Even though I can't really comment on June Robert's performance, as we never really get to see her utter any lines of dialogue onscreen. The sight of her getting ice from the freezer is the epitome of sexy.


As you might expect, Frankie is torn between Mary, the bored housewife, and Zena, the wild party girl. Oh, and if you're thinking that Frankie is worried that he'll hurt his brother's feelings. Think again. Frankie doesn't give a fuck.

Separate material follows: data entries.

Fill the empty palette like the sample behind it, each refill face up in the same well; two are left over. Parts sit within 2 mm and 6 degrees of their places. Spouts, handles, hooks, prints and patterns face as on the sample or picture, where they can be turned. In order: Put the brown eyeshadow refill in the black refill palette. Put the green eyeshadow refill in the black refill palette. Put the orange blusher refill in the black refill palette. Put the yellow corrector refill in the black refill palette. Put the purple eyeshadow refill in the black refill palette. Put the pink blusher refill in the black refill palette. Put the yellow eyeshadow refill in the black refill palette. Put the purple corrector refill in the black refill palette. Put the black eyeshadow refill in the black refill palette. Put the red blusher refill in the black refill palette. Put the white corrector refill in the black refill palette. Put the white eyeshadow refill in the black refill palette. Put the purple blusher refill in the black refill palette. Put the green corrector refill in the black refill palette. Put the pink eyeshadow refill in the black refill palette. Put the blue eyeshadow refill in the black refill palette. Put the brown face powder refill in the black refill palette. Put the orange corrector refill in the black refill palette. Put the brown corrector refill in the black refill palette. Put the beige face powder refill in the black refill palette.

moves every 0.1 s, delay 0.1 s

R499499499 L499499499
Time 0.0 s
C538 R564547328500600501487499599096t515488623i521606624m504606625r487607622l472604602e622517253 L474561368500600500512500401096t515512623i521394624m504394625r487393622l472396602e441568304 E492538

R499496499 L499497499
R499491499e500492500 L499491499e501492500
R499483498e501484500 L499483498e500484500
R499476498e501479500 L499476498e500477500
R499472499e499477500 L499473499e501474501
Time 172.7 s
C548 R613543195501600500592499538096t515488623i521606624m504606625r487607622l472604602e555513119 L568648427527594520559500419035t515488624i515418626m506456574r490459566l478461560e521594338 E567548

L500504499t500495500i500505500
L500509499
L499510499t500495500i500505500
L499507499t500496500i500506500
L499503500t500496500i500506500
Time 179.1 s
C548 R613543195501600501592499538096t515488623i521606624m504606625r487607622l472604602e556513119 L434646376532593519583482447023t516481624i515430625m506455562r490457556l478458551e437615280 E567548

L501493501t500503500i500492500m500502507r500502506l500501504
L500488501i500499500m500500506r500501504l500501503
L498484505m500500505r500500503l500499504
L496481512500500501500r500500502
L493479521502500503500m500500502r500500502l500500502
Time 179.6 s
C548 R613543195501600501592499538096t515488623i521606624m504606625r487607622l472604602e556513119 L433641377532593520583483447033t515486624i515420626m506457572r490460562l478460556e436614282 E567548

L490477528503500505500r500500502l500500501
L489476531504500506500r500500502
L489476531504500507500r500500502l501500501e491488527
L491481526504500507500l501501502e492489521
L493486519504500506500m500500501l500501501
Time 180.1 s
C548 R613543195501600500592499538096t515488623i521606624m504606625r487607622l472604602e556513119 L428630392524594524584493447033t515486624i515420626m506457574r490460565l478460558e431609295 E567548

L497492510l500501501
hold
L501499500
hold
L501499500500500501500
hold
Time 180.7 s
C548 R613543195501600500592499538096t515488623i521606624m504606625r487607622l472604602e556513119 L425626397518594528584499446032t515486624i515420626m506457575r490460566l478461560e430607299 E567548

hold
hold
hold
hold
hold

Up to his chin in brunette pussy, Frankie has got two leggy goddesses gunning for his cock. In other words, things couldn't be better. Or are they?


A wild card named Della (Dawn Bennett from Bad Girls Go to Hell) shows up to put crink in Zena's plans. A staunch lesbian in a leather jacket, one who wouldn't look out of place in the front row at a Bikini Kill concert, Della puts the moves on Zena. This scene is awkward because I think Darlene and Dawn are sisters. But then again, they barely touch one another. Incest averted.


Featuring too many scenes that have Frankie demanding that Mary get 2000 dollars out of Mary and Bob's joint checking account and one's that have Zena demanding that Frankie get 2000 dollars, "No money, no Zena," she tells him, the film, much like this review, starts to overstay its welcome after awhile. That being said, from an aesthetic point of view, you're not going to find a more perfect movie. Close up shots of feet, stockings, inanimate objects, heavy eye-makeup and off-screen dialogue, this film's got everything and a little bit more.